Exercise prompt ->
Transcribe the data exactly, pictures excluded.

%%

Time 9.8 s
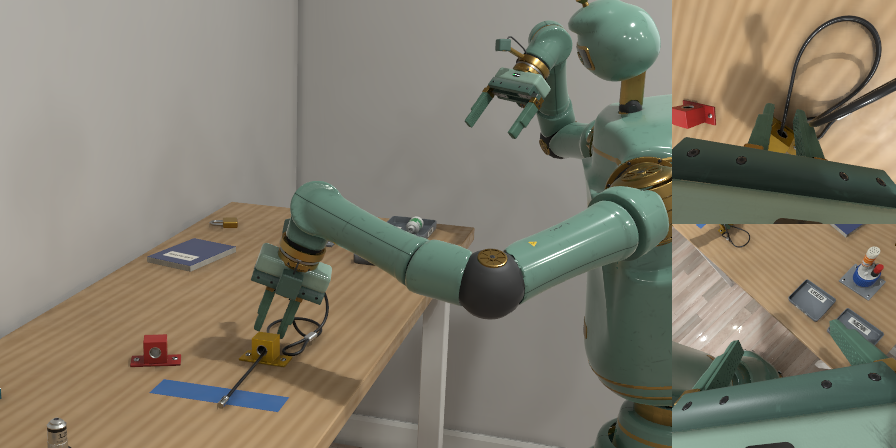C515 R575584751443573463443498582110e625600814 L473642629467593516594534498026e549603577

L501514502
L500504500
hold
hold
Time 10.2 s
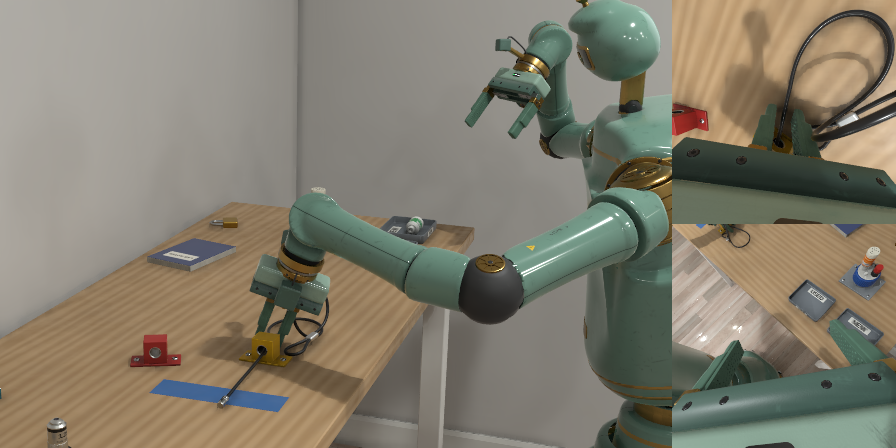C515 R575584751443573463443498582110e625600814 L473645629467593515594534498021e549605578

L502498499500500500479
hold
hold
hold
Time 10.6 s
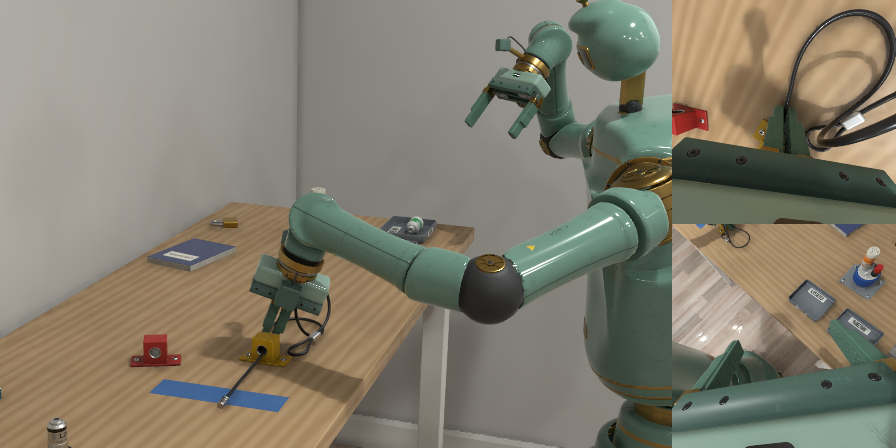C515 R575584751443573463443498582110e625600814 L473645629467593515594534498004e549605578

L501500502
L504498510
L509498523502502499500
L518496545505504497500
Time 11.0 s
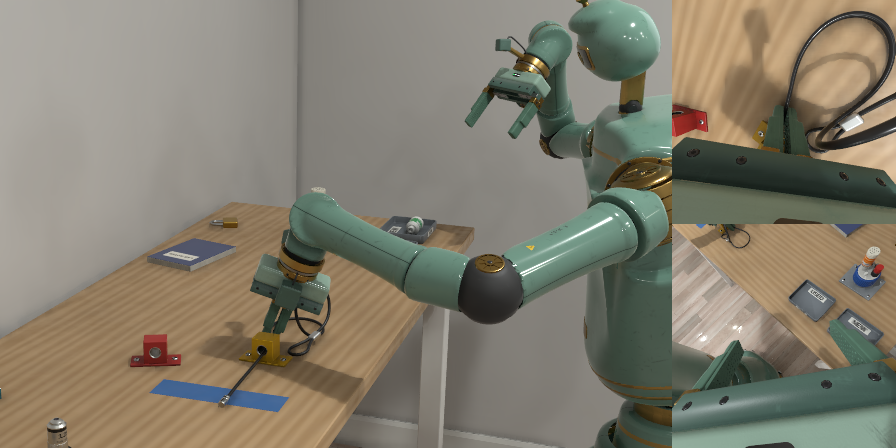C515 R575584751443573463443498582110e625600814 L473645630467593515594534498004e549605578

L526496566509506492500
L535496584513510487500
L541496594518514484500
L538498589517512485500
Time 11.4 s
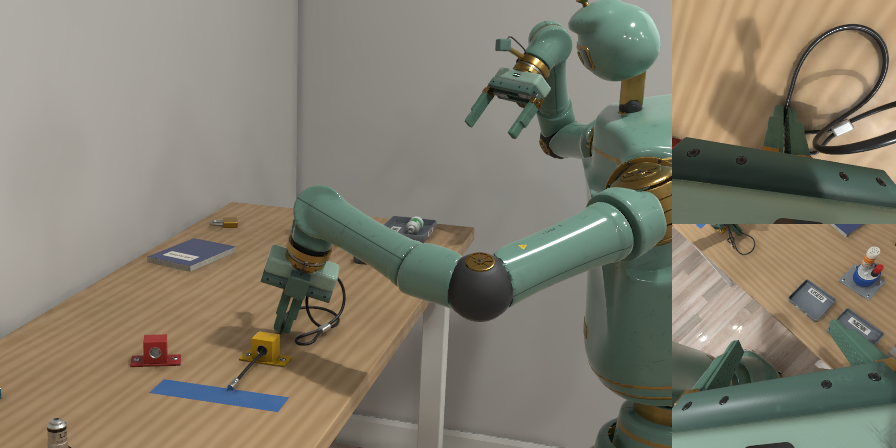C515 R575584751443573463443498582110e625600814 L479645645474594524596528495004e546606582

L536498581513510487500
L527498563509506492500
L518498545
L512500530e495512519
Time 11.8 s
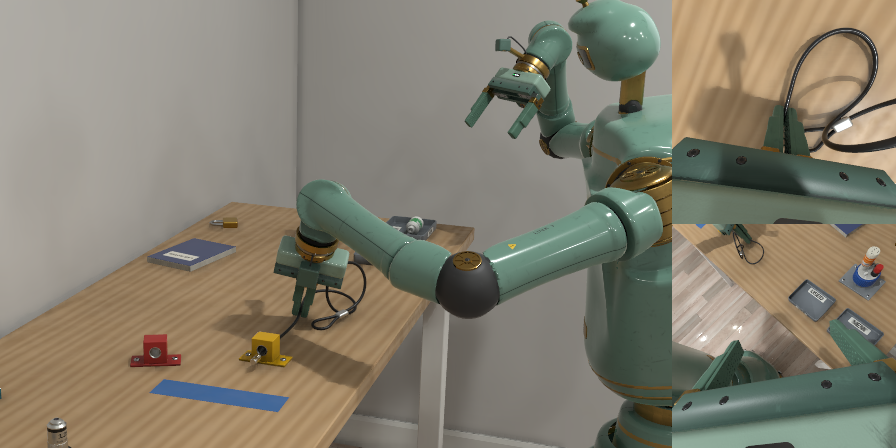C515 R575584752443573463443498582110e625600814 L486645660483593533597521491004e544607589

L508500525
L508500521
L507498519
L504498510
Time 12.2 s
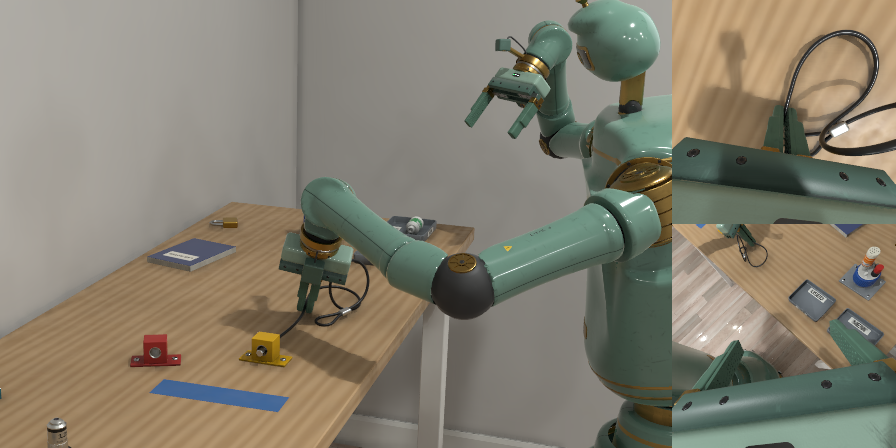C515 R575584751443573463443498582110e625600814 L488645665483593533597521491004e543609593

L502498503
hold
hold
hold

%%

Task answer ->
Time 9.8 s
C515 R575584751443573463443498582110e625600814 L473642629467593516594534498026e549603577

L501514502
L500504500
hold
hold
Time 10.2 s
C515 R575584751443573463443498582110e625600814 L473645629467593515594534498021e549605578

L502498499500500500479
hold
hold
hold
Time 10.6 s
C515 R575584751443573463443498582110e625600814 L473645629467593515594534498004e549605578

L501500502
L504498510
L509498523502502499500
L518496545505504497500
Time 11.0 s
C515 R575584751443573463443498582110e625600814 L473645630467593515594534498004e549605578

L526496566509506492500
L535496584513510487500
L541496594518514484500
L538498589517512485500
Time 11.4 s
C515 R575584751443573463443498582110e625600814 L479645645474594524596528495004e546606582

L536498581513510487500
L527498563509506492500
L518498545
L512500530e495512519
Time 11.8 s
C515 R575584752443573463443498582110e625600814 L486645660483593533597521491004e544607589

L508500525
L508500521
L507498519
L504498510
Time 12.2 s
C515 R575584751443573463443498582110e625600814 L488645665483593533597521491004e543609593

L502498503
hold
hold
hold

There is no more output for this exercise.